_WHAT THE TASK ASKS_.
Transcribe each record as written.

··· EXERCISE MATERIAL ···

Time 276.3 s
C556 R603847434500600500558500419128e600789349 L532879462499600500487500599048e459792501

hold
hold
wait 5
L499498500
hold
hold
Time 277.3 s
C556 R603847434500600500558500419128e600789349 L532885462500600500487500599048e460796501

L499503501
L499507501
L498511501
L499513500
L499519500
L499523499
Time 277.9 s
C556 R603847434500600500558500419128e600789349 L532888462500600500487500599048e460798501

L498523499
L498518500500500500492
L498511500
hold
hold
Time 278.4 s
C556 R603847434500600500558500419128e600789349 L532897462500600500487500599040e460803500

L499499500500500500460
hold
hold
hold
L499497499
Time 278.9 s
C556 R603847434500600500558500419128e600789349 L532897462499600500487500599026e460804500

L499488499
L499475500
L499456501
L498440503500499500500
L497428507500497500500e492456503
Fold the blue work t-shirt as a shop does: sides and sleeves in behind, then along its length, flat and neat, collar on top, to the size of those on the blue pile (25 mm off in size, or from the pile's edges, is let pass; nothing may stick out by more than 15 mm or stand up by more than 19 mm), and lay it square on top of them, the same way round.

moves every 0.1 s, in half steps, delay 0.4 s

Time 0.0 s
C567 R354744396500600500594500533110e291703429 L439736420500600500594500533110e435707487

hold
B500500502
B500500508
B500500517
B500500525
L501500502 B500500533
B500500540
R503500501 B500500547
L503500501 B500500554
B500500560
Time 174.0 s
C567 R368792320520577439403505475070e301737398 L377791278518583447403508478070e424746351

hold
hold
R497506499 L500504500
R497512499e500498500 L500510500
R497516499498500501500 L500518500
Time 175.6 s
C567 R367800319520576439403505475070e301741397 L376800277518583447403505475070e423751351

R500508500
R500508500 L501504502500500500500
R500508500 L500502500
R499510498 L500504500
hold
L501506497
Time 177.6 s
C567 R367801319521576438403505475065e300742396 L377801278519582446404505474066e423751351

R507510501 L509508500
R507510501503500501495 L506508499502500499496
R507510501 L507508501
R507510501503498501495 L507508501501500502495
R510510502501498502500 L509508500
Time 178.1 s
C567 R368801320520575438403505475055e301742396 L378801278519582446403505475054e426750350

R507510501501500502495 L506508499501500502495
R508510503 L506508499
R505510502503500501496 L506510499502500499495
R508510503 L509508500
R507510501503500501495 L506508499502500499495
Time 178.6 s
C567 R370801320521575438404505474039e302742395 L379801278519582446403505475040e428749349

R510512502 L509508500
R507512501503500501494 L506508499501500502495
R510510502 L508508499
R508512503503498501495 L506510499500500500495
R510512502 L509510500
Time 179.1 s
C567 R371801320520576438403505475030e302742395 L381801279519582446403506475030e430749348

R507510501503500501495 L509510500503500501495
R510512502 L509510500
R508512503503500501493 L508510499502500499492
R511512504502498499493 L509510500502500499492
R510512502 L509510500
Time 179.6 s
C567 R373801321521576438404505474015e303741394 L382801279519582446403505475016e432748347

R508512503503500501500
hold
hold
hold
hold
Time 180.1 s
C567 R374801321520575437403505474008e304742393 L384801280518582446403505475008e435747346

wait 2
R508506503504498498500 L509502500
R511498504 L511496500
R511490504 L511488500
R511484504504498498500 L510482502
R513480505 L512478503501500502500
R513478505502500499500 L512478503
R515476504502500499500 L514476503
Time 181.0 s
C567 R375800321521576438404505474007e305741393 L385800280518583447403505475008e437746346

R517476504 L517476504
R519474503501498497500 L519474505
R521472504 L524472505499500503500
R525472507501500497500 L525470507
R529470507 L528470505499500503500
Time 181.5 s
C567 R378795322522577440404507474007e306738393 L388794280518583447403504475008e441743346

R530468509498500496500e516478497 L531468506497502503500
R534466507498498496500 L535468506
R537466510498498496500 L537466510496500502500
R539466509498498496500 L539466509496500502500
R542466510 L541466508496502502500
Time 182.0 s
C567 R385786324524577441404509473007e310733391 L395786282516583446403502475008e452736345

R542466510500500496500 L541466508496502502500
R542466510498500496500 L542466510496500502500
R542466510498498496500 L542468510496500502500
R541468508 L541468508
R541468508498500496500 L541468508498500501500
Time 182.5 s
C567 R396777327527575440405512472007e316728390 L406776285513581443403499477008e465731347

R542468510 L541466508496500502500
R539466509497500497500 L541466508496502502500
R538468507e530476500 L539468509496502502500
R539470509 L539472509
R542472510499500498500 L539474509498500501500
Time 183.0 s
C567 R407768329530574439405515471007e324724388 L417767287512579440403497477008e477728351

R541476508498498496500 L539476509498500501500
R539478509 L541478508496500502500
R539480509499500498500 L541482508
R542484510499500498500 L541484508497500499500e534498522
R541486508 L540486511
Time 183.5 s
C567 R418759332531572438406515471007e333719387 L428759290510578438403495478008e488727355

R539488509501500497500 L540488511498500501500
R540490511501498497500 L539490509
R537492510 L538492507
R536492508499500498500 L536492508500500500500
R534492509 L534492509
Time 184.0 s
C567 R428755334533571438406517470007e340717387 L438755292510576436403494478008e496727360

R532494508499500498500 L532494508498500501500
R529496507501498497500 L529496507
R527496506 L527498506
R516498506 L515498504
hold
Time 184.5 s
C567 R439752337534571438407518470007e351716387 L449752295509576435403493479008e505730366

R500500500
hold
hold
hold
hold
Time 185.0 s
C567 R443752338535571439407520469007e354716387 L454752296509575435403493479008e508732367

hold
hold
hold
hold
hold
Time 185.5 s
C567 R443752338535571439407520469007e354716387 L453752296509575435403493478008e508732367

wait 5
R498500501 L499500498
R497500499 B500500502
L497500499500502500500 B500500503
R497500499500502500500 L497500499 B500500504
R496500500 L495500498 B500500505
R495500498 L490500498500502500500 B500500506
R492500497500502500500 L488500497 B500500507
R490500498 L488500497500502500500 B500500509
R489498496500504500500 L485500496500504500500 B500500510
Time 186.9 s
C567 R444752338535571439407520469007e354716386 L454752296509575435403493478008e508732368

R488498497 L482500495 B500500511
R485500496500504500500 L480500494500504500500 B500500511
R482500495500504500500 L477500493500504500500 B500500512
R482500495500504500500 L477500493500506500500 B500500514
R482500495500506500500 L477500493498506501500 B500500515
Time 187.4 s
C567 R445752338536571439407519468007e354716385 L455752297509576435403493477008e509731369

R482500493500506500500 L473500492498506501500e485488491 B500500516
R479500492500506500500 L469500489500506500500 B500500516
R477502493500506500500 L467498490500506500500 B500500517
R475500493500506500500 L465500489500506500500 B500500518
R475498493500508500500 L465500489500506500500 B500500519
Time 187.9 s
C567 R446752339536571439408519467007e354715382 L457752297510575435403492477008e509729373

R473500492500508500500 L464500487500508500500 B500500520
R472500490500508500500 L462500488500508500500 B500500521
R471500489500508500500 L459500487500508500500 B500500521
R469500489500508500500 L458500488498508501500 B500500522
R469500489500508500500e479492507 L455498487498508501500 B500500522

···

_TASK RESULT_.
Time 276.3 s
C556 R603847434500600500558500419128e600789349 L532879462499600500487500599048e459792501

hold
hold
wait 5
L499498500
hold
hold
Time 277.3 s
C556 R603847434500600500558500419128e600789349 L532885462500600500487500599048e460796501

L499503501
L499507501
L498511501
L499513500
L499519500
L499523499
Time 277.9 s
C556 R603847434500600500558500419128e600789349 L532888462500600500487500599048e460798501

L498523499
L498518500500500500492
L498511500
hold
hold
Time 278.4 s
C556 R603847434500600500558500419128e600789349 L532897462500600500487500599040e460803500

L499499500500500500460
hold
hold
hold
L499497499
Time 278.9 s
C556 R603847434500600500558500419128e600789349 L532897462499600500487500599026e460804500

L499488499
L499475500
L499456501
L498440503500499500500
L497428507500497500500e492456503
Fold the blue work t-shirt as a shop does: sides and sleeves in behind, then along its length, flat and neat, collar on top, to the size of those on the blue pile (25 mm off in size, or from the pile's edges, is let pass; nothing may stick out by more than 15 mm or stand up by more than 19 mm), and lay it square on top of them, the same way round.

moves every 0.1 s, in half steps, delay 0.4 s

Time 0.0 s
C567 R354744396500600500594500533110e291703429 L439736420500600500594500533110e435707487

hold
B500500502
B500500508
B500500517
B500500525
L501500502 B500500533
B500500540
R503500501 B500500547
L503500501 B500500554
B500500560
Time 174.0 s
C567 R368792320520577439403505475070e301737398 L377791278518583447403508478070e424746351

hold
hold
R497506499 L500504500
R497512499e500498500 L500510500
R497516499498500501500 L500518500
Time 175.6 s
C567 R367800319520576439403505475070e301741397 L376800277518583447403505475070e423751351

R500508500
R500508500 L501504502500500500500
R500508500 L500502500
R499510498 L500504500
hold
L501506497
Time 177.6 s
C567 R367801319521576438403505475065e300742396 L377801278519582446404505474066e423751351

R507510501 L509508500
R507510501503500501495 L506508499502500499496
R507510501 L507508501
R507510501503498501495 L507508501501500502495
R510510502501498502500 L509508500
Time 178.1 s
C567 R368801320520575438403505475055e301742396 L378801278519582446403505475054e426750350

R507510501501500502495 L506508499501500502495
R508510503 L506508499
R505510502503500501496 L506510499502500499495
R508510503 L509508500
R507510501503500501495 L506508499502500499495
Time 178.6 s
C567 R370801320521575438404505474039e302742395 L379801278519582446403505475040e428749349

R510512502 L509508500
R507512501503500501494 L506508499501500502495
R510510502 L508508499
R508512503503498501495 L506510499500500500495
R510512502 L509510500
Time 179.1 s
C567 R371801320520576438403505475030e302742395 L381801279519582446403506475030e430749348

R507510501503500501495 L509510500503500501495
R510512502 L509510500
R508512503503500501493 L508510499502500499492
R511512504502498499493 L509510500502500499492
R510512502 L509510500
Time 179.6 s
C567 R373801321521576438404505474015e303741394 L382801279519582446403505475016e432748347

R508512503503500501500
hold
hold
hold
hold
Time 180.1 s
C567 R374801321520575437403505474008e304742393 L384801280518582446403505475008e435747346

wait 2
R508506503504498498500 L509502500
R511498504 L511496500
R511490504 L511488500
R511484504504498498500 L510482502
R513480505 L512478503501500502500
R513478505502500499500 L512478503
R515476504502500499500 L514476503
Time 181.0 s
C567 R375800321521576438404505474007e305741393 L385800280518583447403505475008e437746346

R517476504 L517476504
R519474503501498497500 L519474505
R521472504 L524472505499500503500
R525472507501500497500 L525470507
R529470507 L528470505499500503500
Time 181.5 s
C567 R378795322522577440404507474007e306738393 L388794280518583447403504475008e441743346

R530468509498500496500e516478497 L531468506497502503500
R534466507498498496500 L535468506
R537466510498498496500 L537466510496500502500
R539466509498498496500 L539466509496500502500
R542466510 L541466508496502502500
Time 182.0 s
C567 R385786324524577441404509473007e310733391 L395786282516583446403502475008e452736345

R542466510500500496500 L541466508496502502500
R542466510498500496500 L542466510496500502500
R542466510498498496500 L542468510496500502500
R541468508 L541468508
R541468508498500496500 L541468508498500501500
Time 182.5 s
C567 R396777327527575440405512472007e316728390 L406776285513581443403499477008e465731347

R542468510 L541466508496500502500
R539466509497500497500 L541466508496502502500
R538468507e530476500 L539468509496502502500
R539470509 L539472509
R542472510499500498500 L539474509498500501500
Time 183.0 s
C567 R407768329530574439405515471007e324724388 L417767287512579440403497477008e477728351

R541476508498498496500 L539476509498500501500
R539478509 L541478508496500502500
R539480509499500498500 L541482508
R542484510499500498500 L541484508497500499500e534498522
R541486508 L540486511
Time 183.5 s
C567 R418759332531572438406515471007e333719387 L428759290510578438403495478008e488727355

R539488509501500497500 L540488511498500501500
R540490511501498497500 L539490509
R537492510 L538492507
R536492508499500498500 L536492508500500500500
R534492509 L534492509
Time 184.0 s
C567 R428755334533571438406517470007e340717387 L438755292510576436403494478008e496727360

R532494508499500498500 L532494508498500501500
R529496507501498497500 L529496507
R527496506 L527498506
R516498506 L515498504
hold
Time 184.5 s
C567 R439752337534571438407518470007e351716387 L449752295509576435403493479008e505730366

R500500500
hold
hold
hold
hold
Time 185.0 s
C567 R443752338535571439407520469007e354716387 L454752296509575435403493479008e508732367

hold
hold
hold
hold
hold
Time 185.5 s
C567 R443752338535571439407520469007e354716387 L453752296509575435403493478008e508732367

wait 5
R498500501 L499500498
R497500499 B500500502
L497500499500502500500 B500500503
R497500499500502500500 L497500499 B500500504
R496500500 L495500498 B500500505
R495500498 L490500498500502500500 B500500506
R492500497500502500500 L488500497 B500500507
R490500498 L488500497500502500500 B500500509
R489498496500504500500 L485500496500504500500 B500500510
Time 186.9 s
C567 R444752338535571439407520469007e354716386 L454752296509575435403493478008e508732368

R488498497 L482500495 B500500511
R485500496500504500500 L480500494500504500500 B500500511
R482500495500504500500 L477500493500504500500 B500500512
R482500495500504500500 L477500493500506500500 B500500514
R482500495500506500500 L477500493498506501500 B500500515
Time 187.4 s
C567 R445752338536571439407519468007e354716385 L455752297509576435403493477008e509731369

R482500493500506500500 L473500492498506501500e485488491 B500500516
R479500492500506500500 L469500489500506500500 B500500516
R477502493500506500500 L467498490500506500500 B500500517
R475500493500506500500 L465500489500506500500 B500500518
R475498493500508500500 L465500489500506500500 B500500519
Time 187.9 s
C567 R446752339536571439408519467007e354715382 L457752297510575435403492477008e509729373

R473500492500508500500 L464500487500508500500 B500500520
R472500490500508500500 L462500488500508500500 B500500521
R471500489500508500500 L459500487500508500500 B500500521
R469500489500508500500 L458500488498508501500 B500500522
R469500489500508500500e479492507 L455498487498508501500 B500500522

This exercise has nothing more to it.